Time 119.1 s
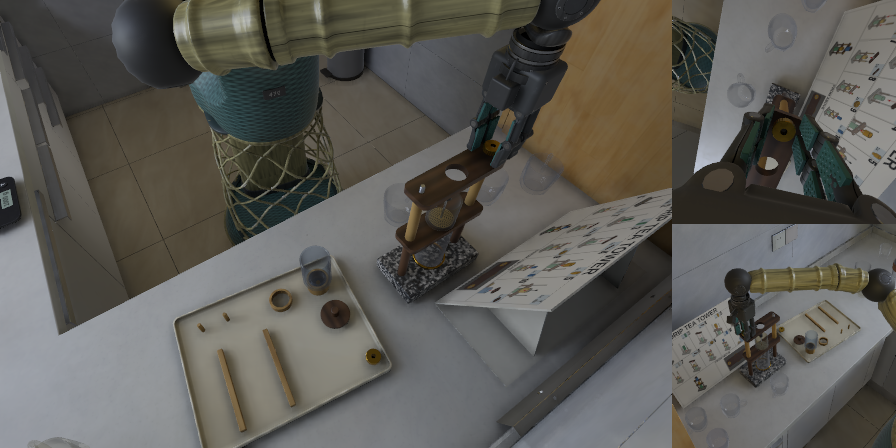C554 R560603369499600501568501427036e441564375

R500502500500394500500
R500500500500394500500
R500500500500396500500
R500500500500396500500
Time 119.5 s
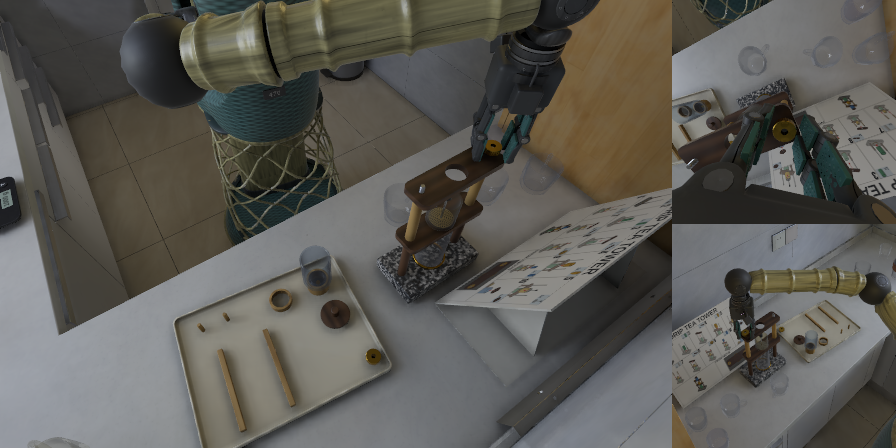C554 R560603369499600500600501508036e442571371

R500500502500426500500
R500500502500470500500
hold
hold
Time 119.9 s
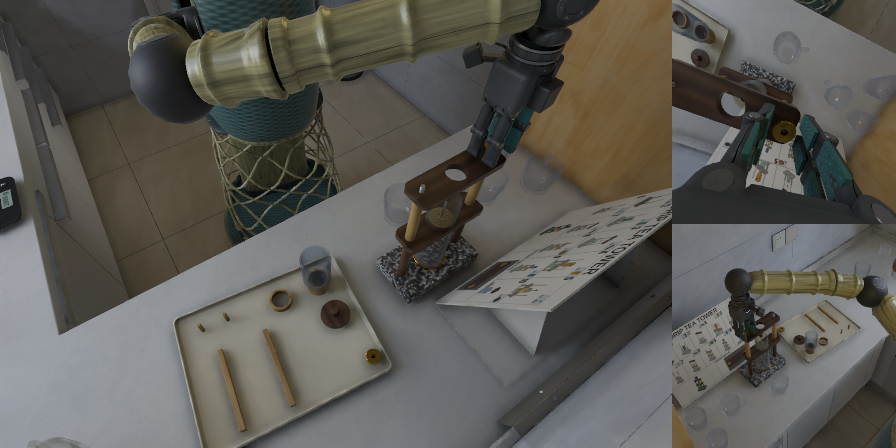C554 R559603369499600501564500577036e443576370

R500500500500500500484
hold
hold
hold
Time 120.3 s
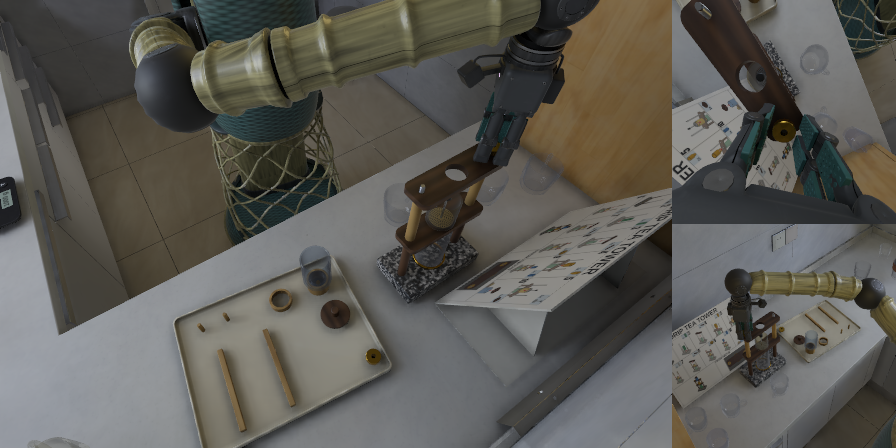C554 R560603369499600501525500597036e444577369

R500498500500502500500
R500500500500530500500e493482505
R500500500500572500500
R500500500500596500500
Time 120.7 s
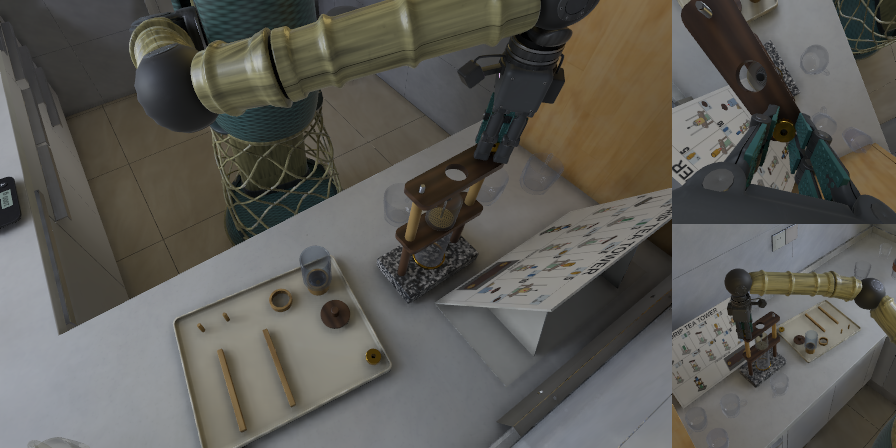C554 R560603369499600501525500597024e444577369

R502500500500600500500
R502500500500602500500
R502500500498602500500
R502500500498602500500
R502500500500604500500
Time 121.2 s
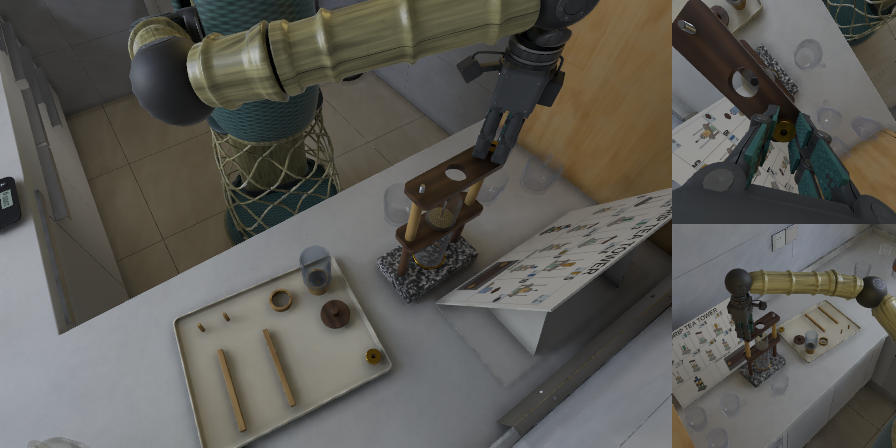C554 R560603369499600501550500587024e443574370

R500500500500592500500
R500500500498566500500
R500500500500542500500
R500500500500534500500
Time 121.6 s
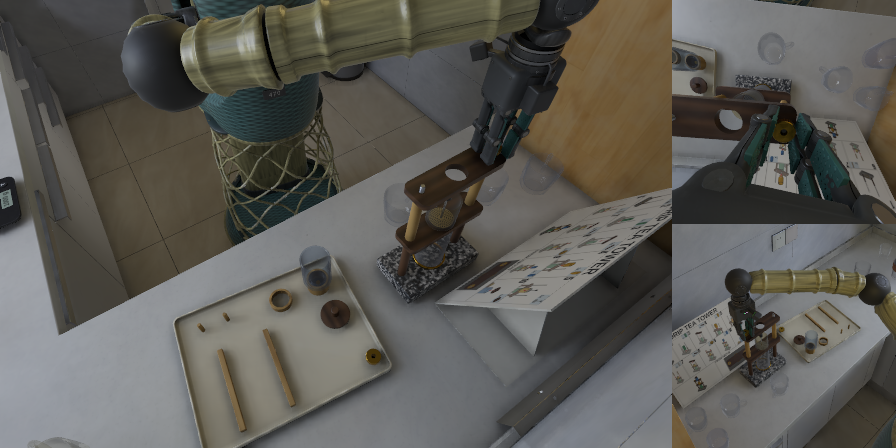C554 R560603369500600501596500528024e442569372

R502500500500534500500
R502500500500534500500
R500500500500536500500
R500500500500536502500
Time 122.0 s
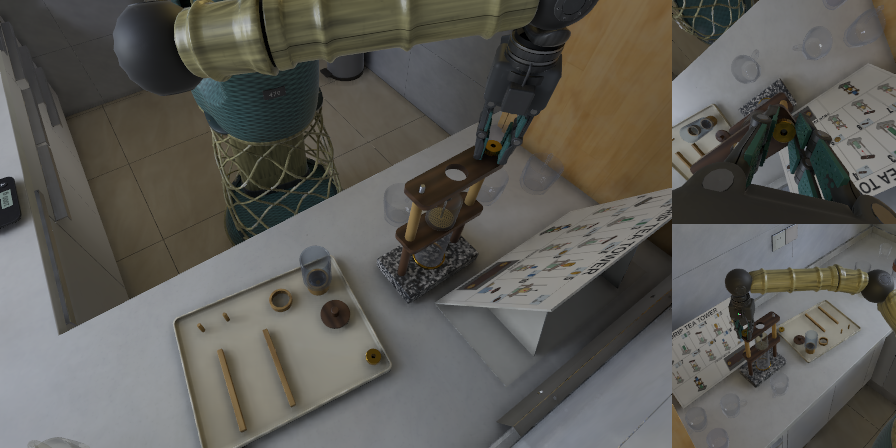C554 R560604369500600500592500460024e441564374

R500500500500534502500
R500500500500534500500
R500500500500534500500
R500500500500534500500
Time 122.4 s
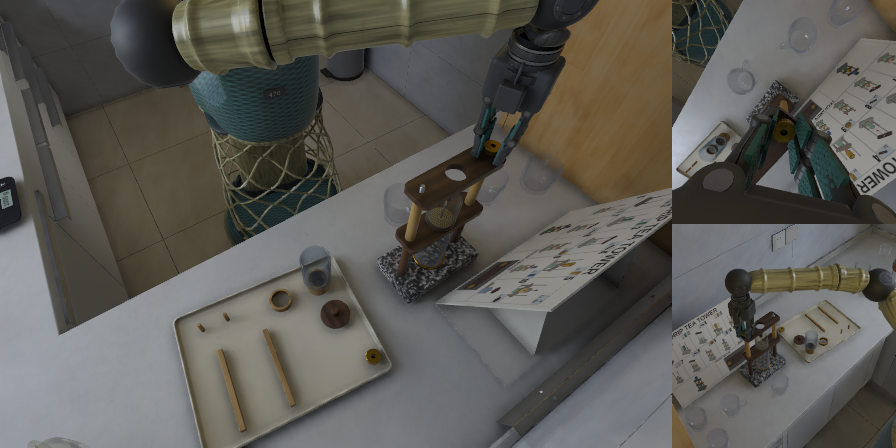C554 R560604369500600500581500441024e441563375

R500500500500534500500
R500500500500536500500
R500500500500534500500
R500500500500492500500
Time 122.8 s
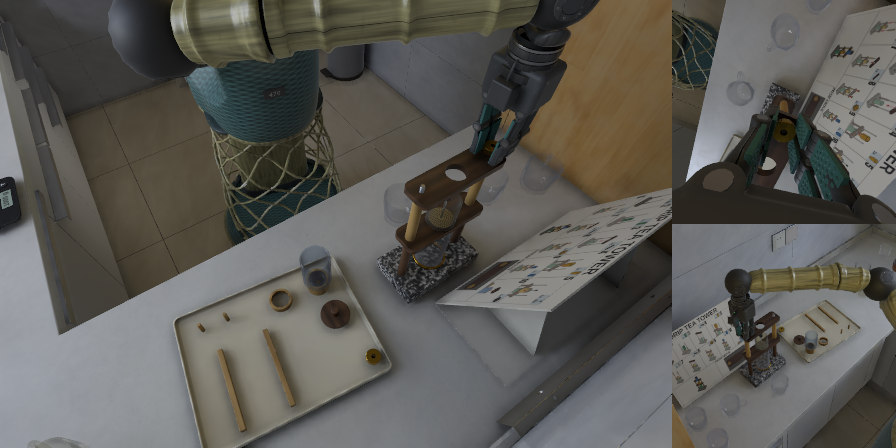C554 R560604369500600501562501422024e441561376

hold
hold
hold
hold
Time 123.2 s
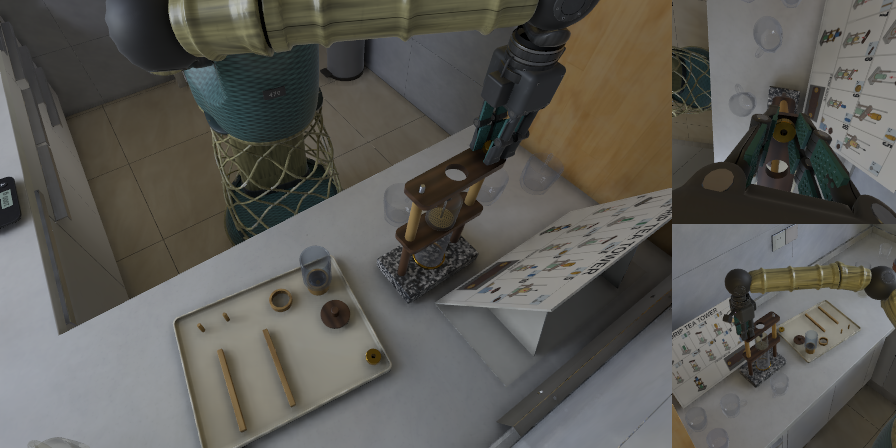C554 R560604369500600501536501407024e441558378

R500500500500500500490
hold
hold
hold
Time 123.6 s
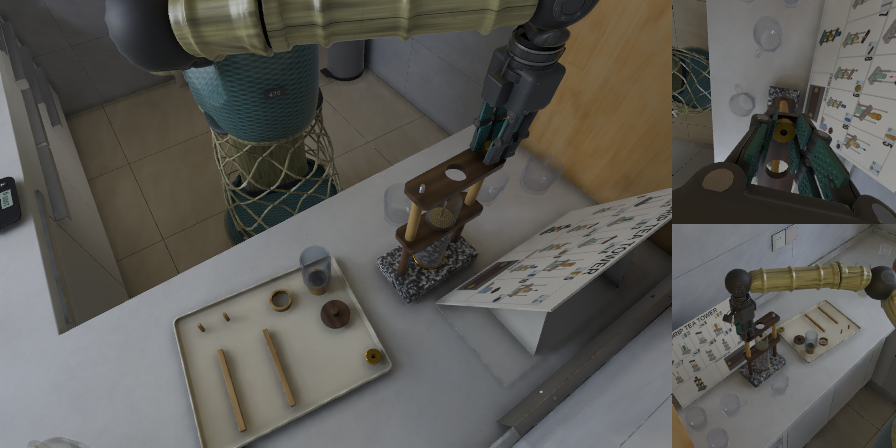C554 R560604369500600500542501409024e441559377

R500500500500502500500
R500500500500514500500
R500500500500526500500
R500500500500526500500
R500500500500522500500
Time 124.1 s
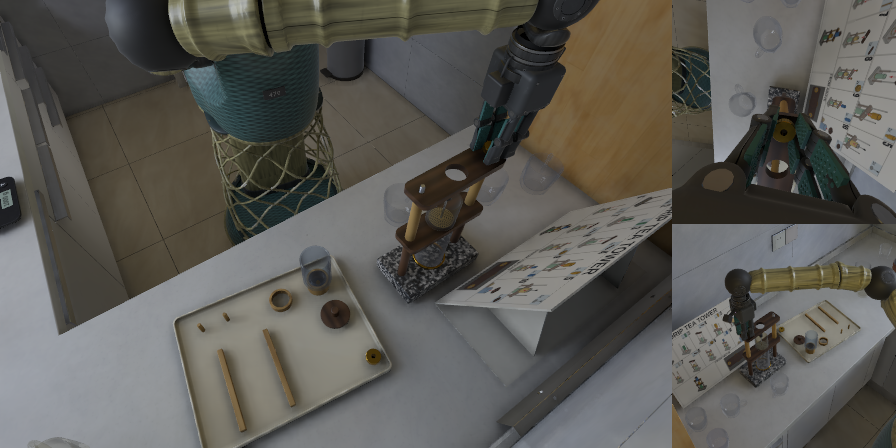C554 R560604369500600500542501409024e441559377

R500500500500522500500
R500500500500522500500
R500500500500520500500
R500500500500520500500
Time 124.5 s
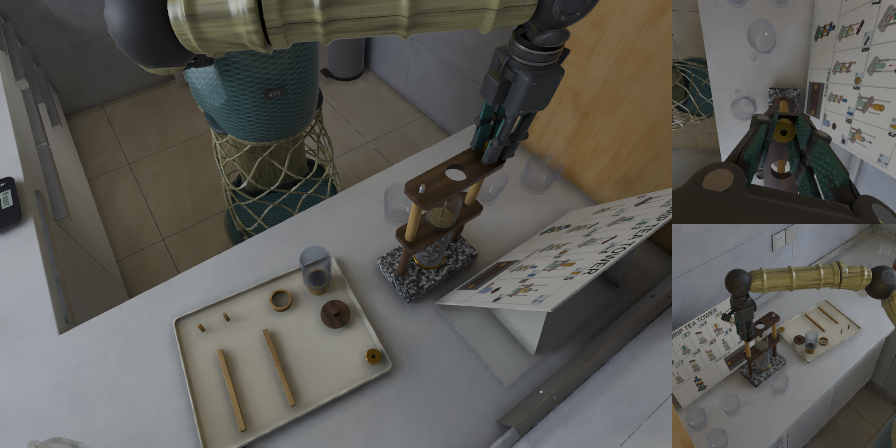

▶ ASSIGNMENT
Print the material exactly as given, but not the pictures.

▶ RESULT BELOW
Time 119.1 s
C554 R560603369499600501568501427036e441564375

R500502500500394500500
R500500500500394500500
R500500500500396500500
R500500500500396500500
Time 119.5 s
C554 R560603369499600500600501508036e442571371

R500500502500426500500
R500500502500470500500
hold
hold
Time 119.9 s
C554 R559603369499600501564500577036e443576370

R500500500500500500484
hold
hold
hold
Time 120.3 s
C554 R560603369499600501525500597036e444577369

R500498500500502500500
R500500500500530500500e493482505
R500500500500572500500
R500500500500596500500
Time 120.7 s
C554 R560603369499600501525500597024e444577369

R502500500500600500500
R502500500500602500500
R502500500498602500500
R502500500498602500500
R502500500500604500500
Time 121.2 s
C554 R560603369499600501550500587024e443574370

R500500500500592500500
R500500500498566500500
R500500500500542500500
R500500500500534500500
Time 121.6 s
C554 R560603369500600501596500528024e442569372

R502500500500534500500
R502500500500534500500
R500500500500536500500
R500500500500536502500
Time 122.0 s
C554 R560604369500600500592500460024e441564374

R500500500500534502500
R500500500500534500500
R500500500500534500500
R500500500500534500500
Time 122.4 s
C554 R560604369500600500581500441024e441563375

R500500500500534500500
R500500500500536500500
R500500500500534500500
R500500500500492500500
Time 122.8 s
C554 R560604369500600501562501422024e441561376

hold
hold
hold
hold
Time 123.2 s
C554 R560604369500600501536501407024e441558378

R500500500500500500490
hold
hold
hold
Time 123.6 s
C554 R560604369500600500542501409024e441559377

R500500500500502500500
R500500500500514500500
R500500500500526500500
R500500500500526500500
R500500500500522500500
Time 124.1 s
C554 R560604369500600500542501409024e441559377

R500500500500522500500
R500500500500522500500
R500500500500520500500
R500500500500520500500
Time 124.5 s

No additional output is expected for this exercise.